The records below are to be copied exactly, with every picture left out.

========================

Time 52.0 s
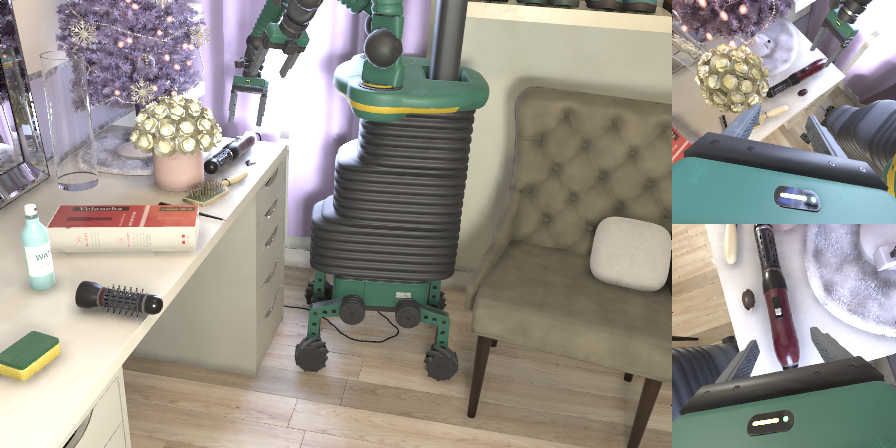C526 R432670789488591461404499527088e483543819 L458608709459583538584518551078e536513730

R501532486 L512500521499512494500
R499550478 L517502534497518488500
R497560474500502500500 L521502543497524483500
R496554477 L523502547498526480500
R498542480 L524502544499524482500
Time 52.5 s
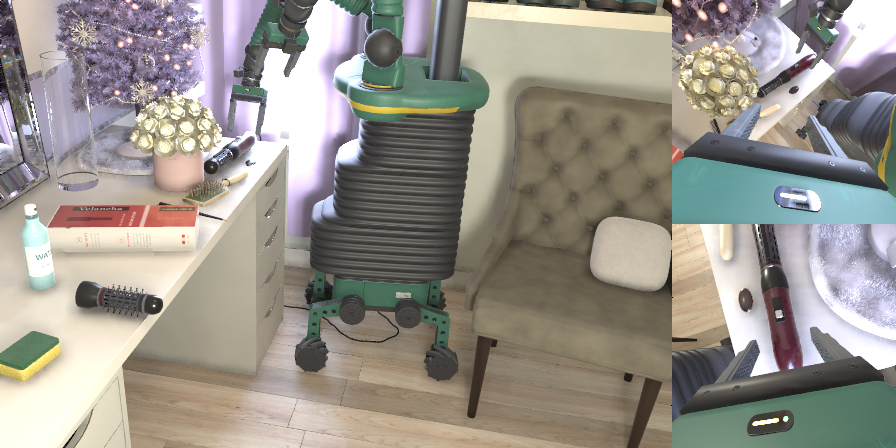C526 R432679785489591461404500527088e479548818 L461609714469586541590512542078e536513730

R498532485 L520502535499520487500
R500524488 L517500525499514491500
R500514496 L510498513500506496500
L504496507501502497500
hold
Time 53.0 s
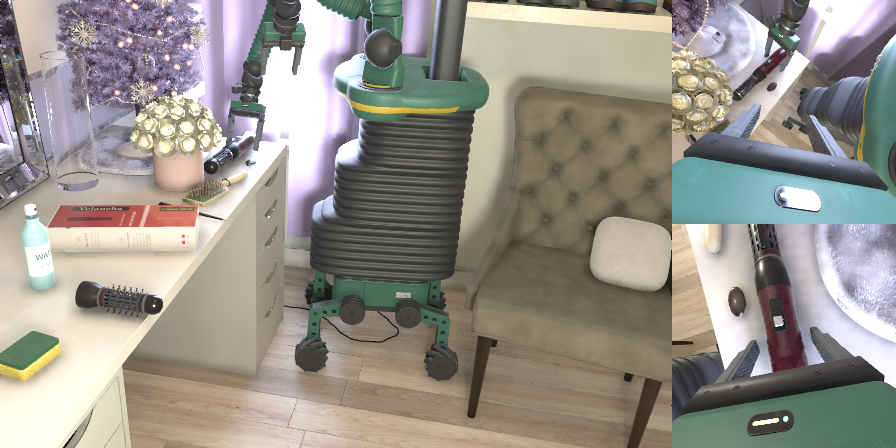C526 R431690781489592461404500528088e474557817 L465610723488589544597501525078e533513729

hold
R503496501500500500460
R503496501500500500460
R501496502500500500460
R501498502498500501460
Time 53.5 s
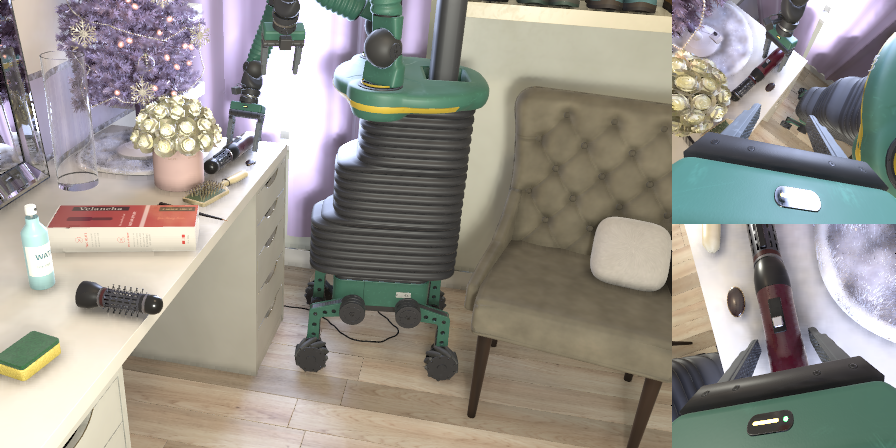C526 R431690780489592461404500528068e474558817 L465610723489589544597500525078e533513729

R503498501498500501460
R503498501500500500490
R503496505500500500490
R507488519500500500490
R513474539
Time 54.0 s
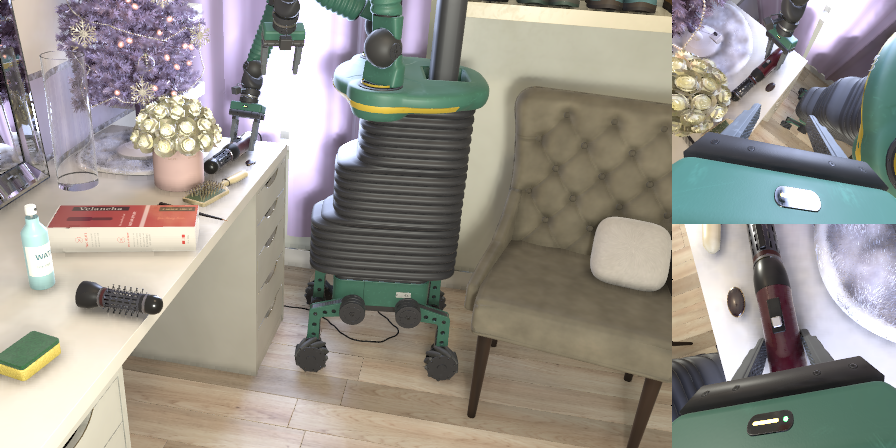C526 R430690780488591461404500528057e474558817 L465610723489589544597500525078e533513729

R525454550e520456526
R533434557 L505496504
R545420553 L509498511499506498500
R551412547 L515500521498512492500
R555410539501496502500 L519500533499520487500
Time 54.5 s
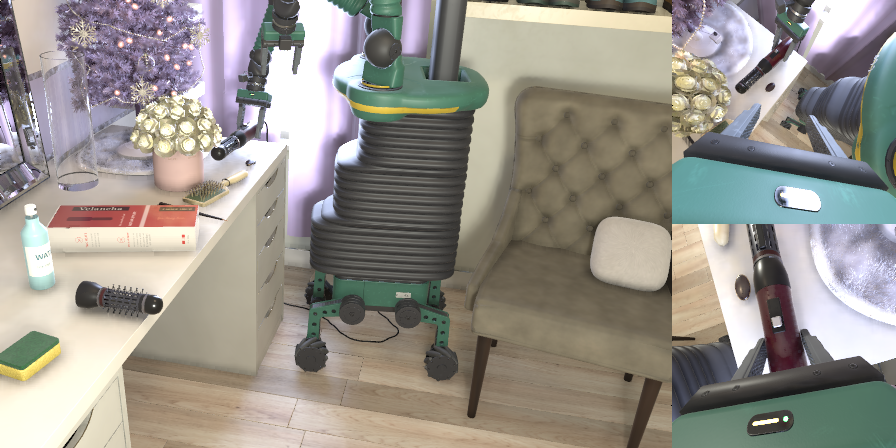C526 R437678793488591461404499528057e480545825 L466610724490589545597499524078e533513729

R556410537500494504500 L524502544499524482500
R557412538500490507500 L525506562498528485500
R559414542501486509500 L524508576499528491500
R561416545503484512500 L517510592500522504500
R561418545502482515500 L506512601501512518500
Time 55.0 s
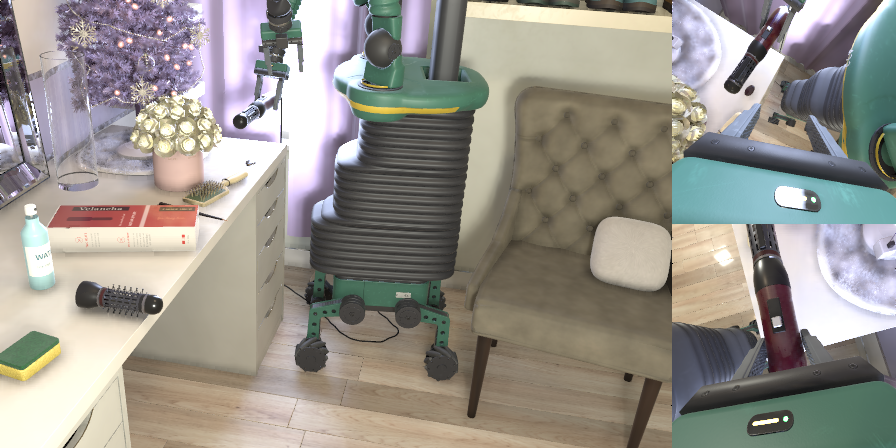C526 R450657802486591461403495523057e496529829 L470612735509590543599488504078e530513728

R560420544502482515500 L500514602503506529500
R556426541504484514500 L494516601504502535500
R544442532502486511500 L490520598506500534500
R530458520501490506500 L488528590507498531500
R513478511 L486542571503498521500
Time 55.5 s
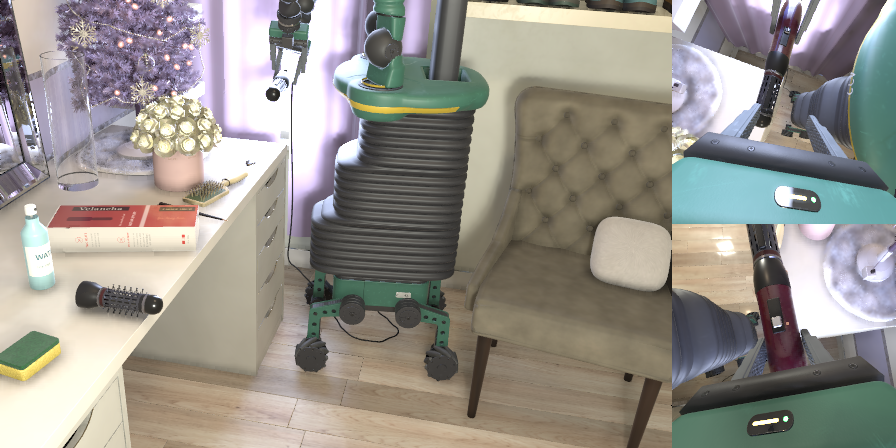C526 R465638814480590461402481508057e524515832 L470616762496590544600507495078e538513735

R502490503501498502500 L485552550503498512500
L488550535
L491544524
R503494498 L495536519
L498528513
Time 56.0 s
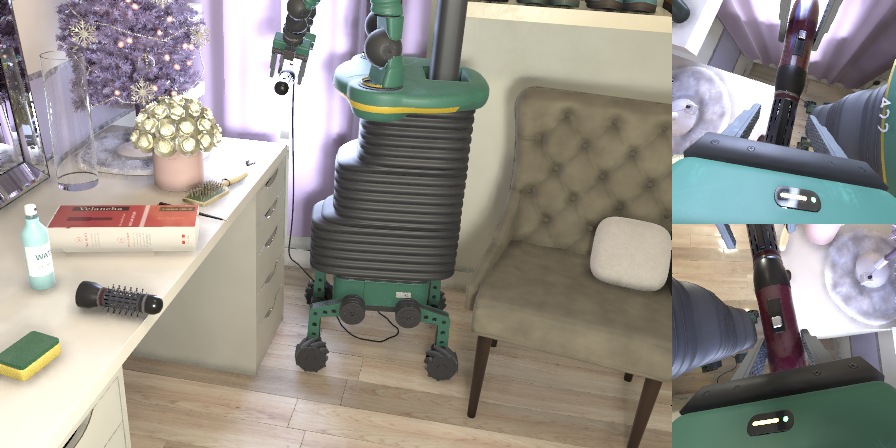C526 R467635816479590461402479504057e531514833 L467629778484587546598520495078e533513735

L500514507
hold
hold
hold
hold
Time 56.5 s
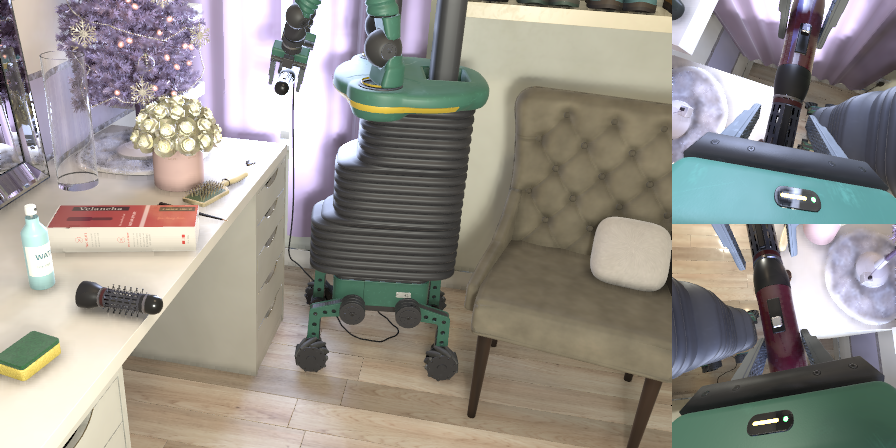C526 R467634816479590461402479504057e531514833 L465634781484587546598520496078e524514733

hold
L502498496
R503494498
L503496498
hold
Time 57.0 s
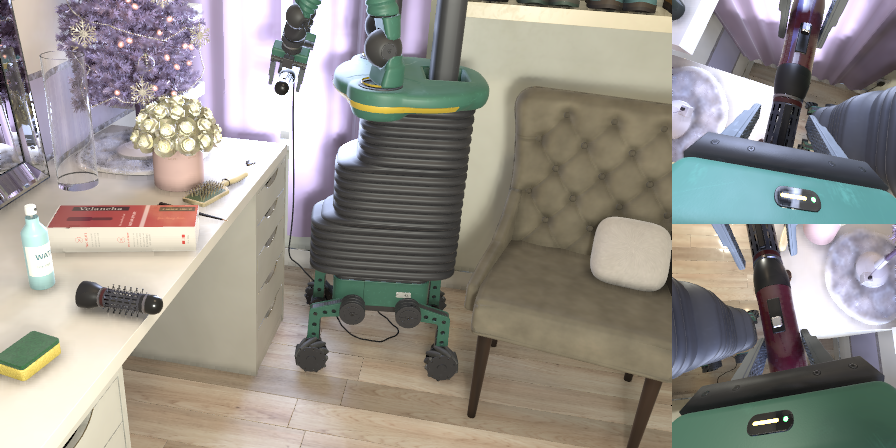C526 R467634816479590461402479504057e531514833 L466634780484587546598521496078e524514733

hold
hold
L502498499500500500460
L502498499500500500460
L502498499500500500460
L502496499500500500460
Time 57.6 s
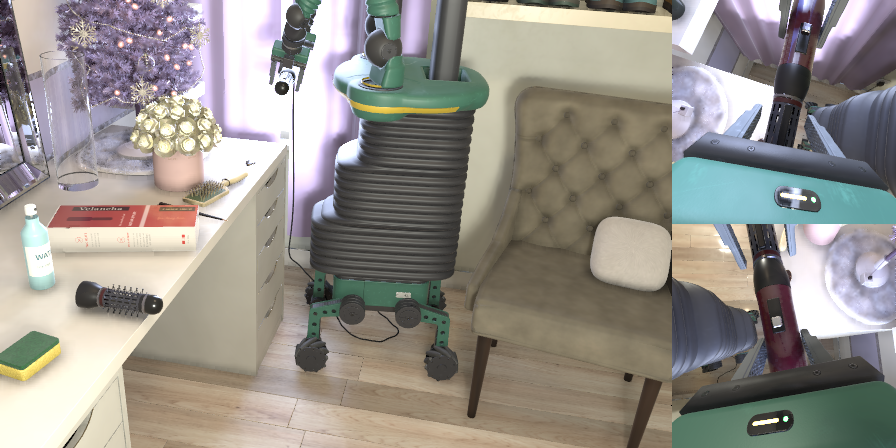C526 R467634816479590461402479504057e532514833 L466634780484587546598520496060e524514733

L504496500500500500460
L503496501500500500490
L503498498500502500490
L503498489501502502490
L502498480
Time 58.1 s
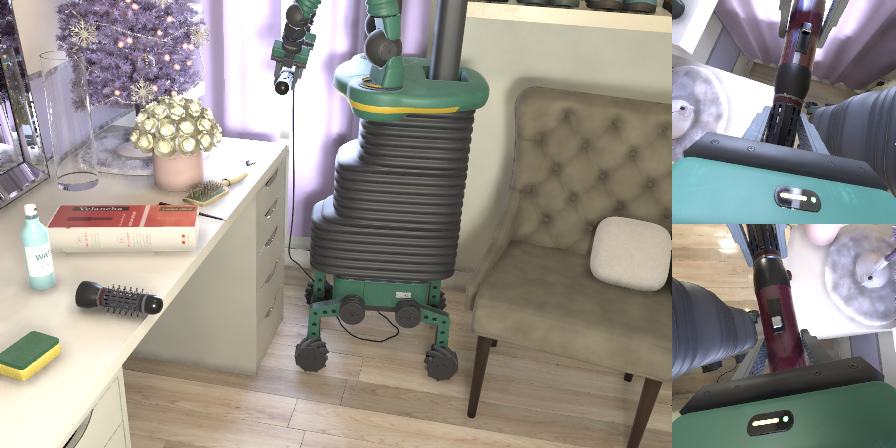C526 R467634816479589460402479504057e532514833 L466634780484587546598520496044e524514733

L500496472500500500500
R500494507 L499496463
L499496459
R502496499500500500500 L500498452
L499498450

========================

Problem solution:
Time 52.0 s
C526 R432670789488591461404499527088e483543819 L458608709459583538584518551078e536513730

R501532486 L512500521499512494500
R499550478 L517502534497518488500
R497560474500502500500 L521502543497524483500
R496554477 L523502547498526480500
R498542480 L524502544499524482500
Time 52.5 s
C526 R432679785489591461404500527088e479548818 L461609714469586541590512542078e536513730

R498532485 L520502535499520487500
R500524488 L517500525499514491500
R500514496 L510498513500506496500
L504496507501502497500
hold
Time 53.0 s
C526 R431690781489592461404500528088e474557817 L465610723488589544597501525078e533513729

hold
R503496501500500500460
R503496501500500500460
R501496502500500500460
R501498502498500501460
Time 53.5 s
C526 R431690780489592461404500528068e474558817 L465610723489589544597500525078e533513729

R503498501498500501460
R503498501500500500490
R503496505500500500490
R507488519500500500490
R513474539
Time 54.0 s
C526 R430690780488591461404500528057e474558817 L465610723489589544597500525078e533513729

R525454550e520456526
R533434557 L505496504
R545420553 L509498511499506498500
R551412547 L515500521498512492500
R555410539501496502500 L519500533499520487500
Time 54.5 s
C526 R437678793488591461404499528057e480545825 L466610724490589545597499524078e533513729

R556410537500494504500 L524502544499524482500
R557412538500490507500 L525506562498528485500
R559414542501486509500 L524508576499528491500
R561416545503484512500 L517510592500522504500
R561418545502482515500 L506512601501512518500
Time 55.0 s
C526 R450657802486591461403495523057e496529829 L470612735509590543599488504078e530513728

R560420544502482515500 L500514602503506529500
R556426541504484514500 L494516601504502535500
R544442532502486511500 L490520598506500534500
R530458520501490506500 L488528590507498531500
R513478511 L486542571503498521500
Time 55.5 s
C526 R465638814480590461402481508057e524515832 L470616762496590544600507495078e538513735

R502490503501498502500 L485552550503498512500
L488550535
L491544524
R503494498 L495536519
L498528513
Time 56.0 s
C526 R467635816479590461402479504057e531514833 L467629778484587546598520495078e533513735

L500514507
hold
hold
hold
hold
Time 56.5 s
C526 R467634816479590461402479504057e531514833 L465634781484587546598520496078e524514733

hold
L502498496
R503494498
L503496498
hold
Time 57.0 s
C526 R467634816479590461402479504057e531514833 L466634780484587546598521496078e524514733

hold
hold
L502498499500500500460
L502498499500500500460
L502498499500500500460
L502496499500500500460
Time 57.6 s
C526 R467634816479590461402479504057e532514833 L466634780484587546598520496060e524514733

L504496500500500500460
L503496501500500500490
L503498498500502500490
L503498489501502502490
L502498480
Time 58.1 s
C526 R467634816479589460402479504057e532514833 L466634780484587546598520496044e524514733

L500496472500500500500
R500494507 L499496463
L499496459
R502496499500500500500 L500498452
L499498450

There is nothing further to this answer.